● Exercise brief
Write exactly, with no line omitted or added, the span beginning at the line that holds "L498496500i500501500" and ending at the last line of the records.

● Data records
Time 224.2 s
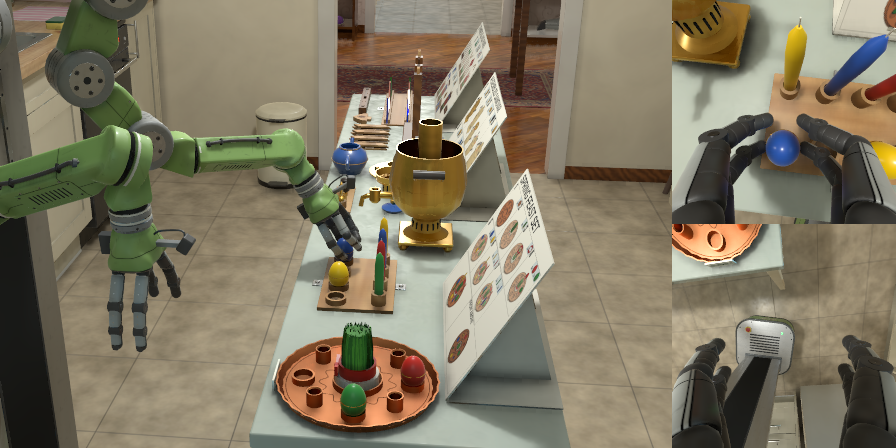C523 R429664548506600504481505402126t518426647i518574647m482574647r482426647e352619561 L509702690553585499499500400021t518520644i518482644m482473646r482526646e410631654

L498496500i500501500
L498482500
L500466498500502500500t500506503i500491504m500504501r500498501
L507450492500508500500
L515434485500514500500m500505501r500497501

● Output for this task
L498496500i500501500
L498482500
L500466498500502500500t500506503i500491504m500504501r500498501
L507450492500508500500
L515434485500514500500m500505501r500497501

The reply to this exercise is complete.